En ese iluminado texto “Dios y el Mundo” (escaso, por cierto) que presenta un formidable diálogo entre el escritor Peter Seewald y el entonces Cardenal Ratzinger, confirmo mi opinión. Allí el ahora Papa Honorífico trae a colación la anécdota de aquel judío medieval que viajó a Roma y se hizo católico y al regresar un amigo le espetó: ¿“Pero cómo te hiciste católico, no te diste cuenta de todo lo que está pasando allí?

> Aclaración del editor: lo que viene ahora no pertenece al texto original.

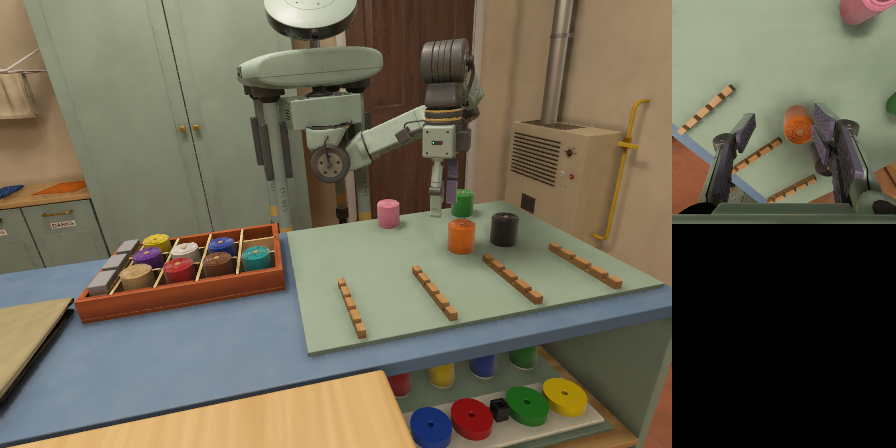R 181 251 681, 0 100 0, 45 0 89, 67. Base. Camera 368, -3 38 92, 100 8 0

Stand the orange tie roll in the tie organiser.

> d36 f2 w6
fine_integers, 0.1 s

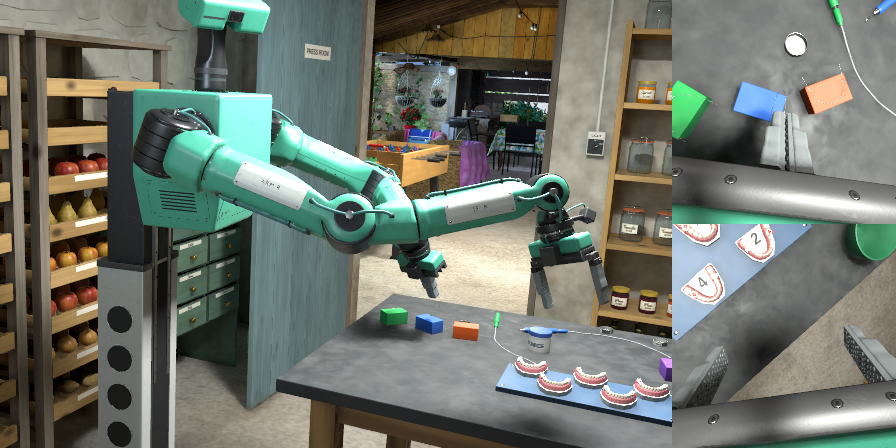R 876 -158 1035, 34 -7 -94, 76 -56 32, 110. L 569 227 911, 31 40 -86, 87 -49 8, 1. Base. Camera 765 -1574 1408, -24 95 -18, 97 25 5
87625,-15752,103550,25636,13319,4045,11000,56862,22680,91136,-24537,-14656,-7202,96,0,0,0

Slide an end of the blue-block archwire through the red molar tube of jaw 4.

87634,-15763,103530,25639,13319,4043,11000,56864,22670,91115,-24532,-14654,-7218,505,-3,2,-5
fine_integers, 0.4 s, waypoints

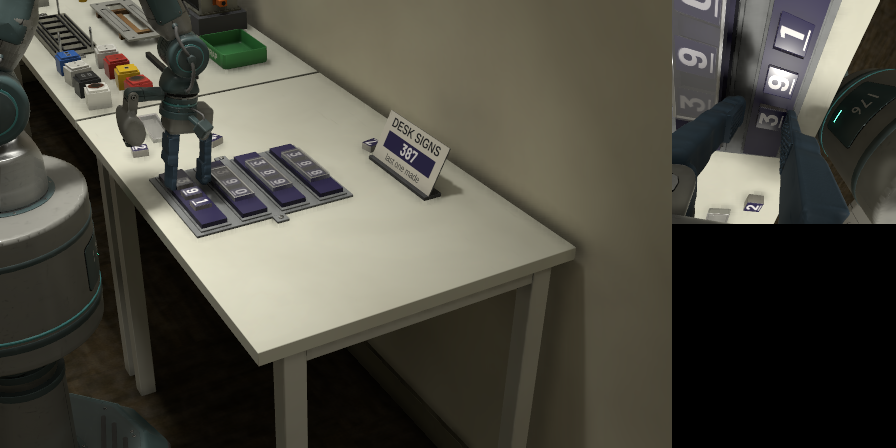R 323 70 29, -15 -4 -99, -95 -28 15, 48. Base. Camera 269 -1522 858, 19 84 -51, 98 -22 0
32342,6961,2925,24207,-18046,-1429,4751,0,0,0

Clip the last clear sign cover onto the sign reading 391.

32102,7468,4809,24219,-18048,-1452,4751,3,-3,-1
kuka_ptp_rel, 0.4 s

Y el hombre le respondió: “Precisamente, por eso, porque si la Iglesia sigue existiendo a pasar de todo, verdaderamente tiene que haber alguien que la sustente”. Y ello vale hoy más que nunca, cuando arrecia la pederastia.
Pero Ratzinger va más allá: “Mientras (la Iglesia) siga existiendo todavía, mientras produzca grandes mártires y grandes creyentes, personas que ofrecen su vida como misioneros, como enfermeros, como educadores, demuestra de verdad que hay alguien que la sustenta”. Y a ello tenemos que apostarle los cerca de 1.300 millones de católicos (un 18% de la población mundial) y es responsabilidad de tantos colombianos, sobre todo de quienes nos educamos en colegios y universidades católicas, como el Salesiano de San Juan Bosco y la Pontificia Universidad Javeriana, quienes tenemos el deber moral de defender ese gran patrimonio compartido con Dios y denunciar los oprobios de los que tengamos noticia, y cargar sobre nuestros hombros el peso de esa pavorosa cruz de la Inquisición, más la corona de espinas de la pederastia, que a todos nos espantará por los siglos de los siglos. Ahora, tenemos que rodear al actual sucesor de Pedro en su tarea por purificar nuestra Ecclesia.
Post-it. Debemos los creyentes elevar en estos días nuestras oraciones por Andrés Felipe Arias, quien ha sido injusta y drásticamente condenado a 17 años de prisión, como cualquier asesino (después de sumarle unas chuzadas contra la Corte) y quien pasa angustias en una prisión de Estados Unidos mientras las autoridades de allá deciden si extraditarlo o no, y mientras las de acá no saben qué hacer. Que Dios las ilumine para que termine algún día su viacrucis. Me, Uribitoo.